The size of center source area is 7 δ × 2 δ × 3.5 δ , same as the flow field. The streamwise and spanwise directions of the sound source area extend 2.5 δ as the sound propagation area. The upper and lower boundaries are impervious boundary, and the other boundary is infinite element domain to simulate no-reflection boundary. A total of 10 hydrophones are set in the sound field to monitor the sound pressure, to analyze the influence of the superhydrophobic surface on the flow noise. The hydrophone settings are shown in Figure 7.

3. Discussion

3.1. Turbulent Structures Changes on Superhydrophobic Surfaces

The hydrophones are arranged in the centerline of flow region where flow is stable to precisely collect sound pressure. Otherwise, the data of hydrophones are averaged. On consideration of the sampling theorem, the CFL condition, and the ram of computer, we set the frequency range to 100–30 kHz and the resolution to 100 Hz. The grid size of sound domain is one-sixth wavelength.
First, we compared the pressure changes of the superhydrophobic surface with alternating boundary conditions, as shown in Figure 8 and Figure 9. We fixed the fraction of the free-slip boundary as GF is 0.5 and compared the pressure distribution when the strip numbers are 1, 2, 4 and 8. In general, the pressure fluctuation of the no-slip surface is significantly higher than the superhydrophobic surface with strips at different numbers. The Figure 9 shows that the root mean square error of pressure at different strip number and GF. Similar to the distribution of boundary conditions, the pressure also exhibits alternating properties. When the number of strips is 2, a large range of low-pressure fluctuation areas are concentrated on the free-slip surface and multiple continuous high-pressure areas and low-pressure areas exist at the free-slip strips. Consequently, the pressure RMSE at S t r i p n u m b e r = 2 has the largest value than others. As the number of strips increases, the frequent alternation of the free-slip and no-slip boundary results in an interactive influence.

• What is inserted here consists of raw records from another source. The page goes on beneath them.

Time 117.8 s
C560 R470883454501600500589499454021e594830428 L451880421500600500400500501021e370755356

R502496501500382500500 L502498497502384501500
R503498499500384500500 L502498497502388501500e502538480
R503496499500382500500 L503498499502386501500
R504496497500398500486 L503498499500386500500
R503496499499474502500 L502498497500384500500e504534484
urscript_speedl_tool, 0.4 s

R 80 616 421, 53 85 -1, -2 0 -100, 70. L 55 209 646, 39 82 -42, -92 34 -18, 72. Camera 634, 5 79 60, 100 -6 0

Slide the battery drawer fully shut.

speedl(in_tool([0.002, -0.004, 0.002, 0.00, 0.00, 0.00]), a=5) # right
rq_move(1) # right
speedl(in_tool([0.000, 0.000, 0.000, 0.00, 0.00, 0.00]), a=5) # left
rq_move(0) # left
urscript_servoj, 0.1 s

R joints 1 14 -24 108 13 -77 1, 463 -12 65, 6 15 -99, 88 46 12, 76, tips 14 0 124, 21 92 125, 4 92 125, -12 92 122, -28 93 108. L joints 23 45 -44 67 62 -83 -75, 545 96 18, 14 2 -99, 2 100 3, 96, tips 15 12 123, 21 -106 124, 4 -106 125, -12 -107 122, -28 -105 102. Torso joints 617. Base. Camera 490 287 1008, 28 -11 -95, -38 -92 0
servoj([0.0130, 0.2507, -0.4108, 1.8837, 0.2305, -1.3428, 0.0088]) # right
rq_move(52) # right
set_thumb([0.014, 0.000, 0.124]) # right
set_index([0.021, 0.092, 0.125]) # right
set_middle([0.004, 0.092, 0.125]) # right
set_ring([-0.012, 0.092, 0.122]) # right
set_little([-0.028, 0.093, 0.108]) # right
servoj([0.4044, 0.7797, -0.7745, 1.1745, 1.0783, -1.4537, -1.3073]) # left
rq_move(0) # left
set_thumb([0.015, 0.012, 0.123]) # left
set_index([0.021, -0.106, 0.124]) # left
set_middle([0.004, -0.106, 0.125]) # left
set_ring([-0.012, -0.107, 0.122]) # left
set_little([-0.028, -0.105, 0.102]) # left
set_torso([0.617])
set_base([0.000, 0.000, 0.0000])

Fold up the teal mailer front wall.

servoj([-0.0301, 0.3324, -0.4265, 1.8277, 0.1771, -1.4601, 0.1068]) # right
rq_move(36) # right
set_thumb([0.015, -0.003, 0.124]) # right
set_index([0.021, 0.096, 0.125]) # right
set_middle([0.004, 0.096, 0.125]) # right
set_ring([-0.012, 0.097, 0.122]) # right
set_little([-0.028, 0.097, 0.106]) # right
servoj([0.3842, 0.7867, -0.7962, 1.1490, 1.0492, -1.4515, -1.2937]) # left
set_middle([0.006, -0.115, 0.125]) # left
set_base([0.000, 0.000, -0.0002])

As a result, the fluctuating pressure is enhanced, and the range of continuous stable pressure areas decrease. When the number of strips is 8, the fluctuating pressure on superhydrophobic surface is close to the no-slip surface, and the noise reduction effect has been weakened.
The vorticity contours are shown in Figure 10, to further study the influence of flow regime changes on flow noise. According to vortex sound theory, the vortex is the voice of the fluid, we compared the vorticity of different strip numbers at G F = 0.5 . The vorticity contours of no-slip boundary channel is shown in Figure 10a. The vorticity is large at the overall flow field, especially at the near-wall region. However, the vorticity at free-slip boundary is 0, and the channel with free-slip boundary has a lower vorticity level. When the strip number is small, the vorticity distribution is more centralized. A clear boundary between the zero vorticity and the large vorticity is observed. The free-slip boundary and no-slip boundary have less mutual influence. The flow noise should have a lower level because of the large-scale lower vorticity distribution. However, when the strip number becomes large, the space between the free-slip and no-slip boundary becomes narrow. The interactive influence of free-slip and no-slip is obvious, and the lower vorticity part nearly disappears. Consequently, the flow noise level can be higher when the strip number is large.
Note that the streamlines of velocity on Y Z = 3.5 δ cutplane are shown in Figure 11, we can draw the same conclusion. The channel with no-slip bottom boundary generates more lateral vortices. At the center of the flow field, the larger vortices can be found, which will generate higher low-frequency noise. Otherwise, small vortices are generated near the wall and increases the high-frequency components. As a result, the no-slip channel has a higher overall noise level. However, the number of lateral large vortices on the superhydrophobic surfaces with S t r i p n u m b e r = 2 is significantly reduced, while the number of small vortices near the wall does not increase significantly. Therefore, the flow noise level must be lower. As the number of strips increases, more vortices will be generated with a size close to the strip width on the bottom and significantly affect the flow noise at some certain frequencies.
In consideration of the interactive influence of alternating boundary, we studied the vorticity of S t r i p n u m b e r = 8 at different GF. As the Figure 12 shown, the interactive influences of free-slip and no-slip boundary decrease when GF increases.
For the turbulent structure changes on superhydrophobic surfaces, we have concluded that the boundary with strips of small number, such as n = 1 , can develop a relatively stable flow. For the surface with strips of large number, such as n = 8 , the alternation of free-slip and no-slip boundary strongly influences the near-wall properties. The continuous shear stress changes on the alternating boundary causes the velocity difference of adjacent fluids to generate more transverse vortices and influences the noise reduction effect. Therefore, the vorticity level near the surfaces of S t r i p n u m b e r = 8 is higher compared with S t r i p n u m b e r = 1 . However, the vorticity in the stable area at the center of the flow field is still reduced compared with the no-slip channel. As a result, the noise reduction effect is weakened when the number of strips increases in a spanwise period.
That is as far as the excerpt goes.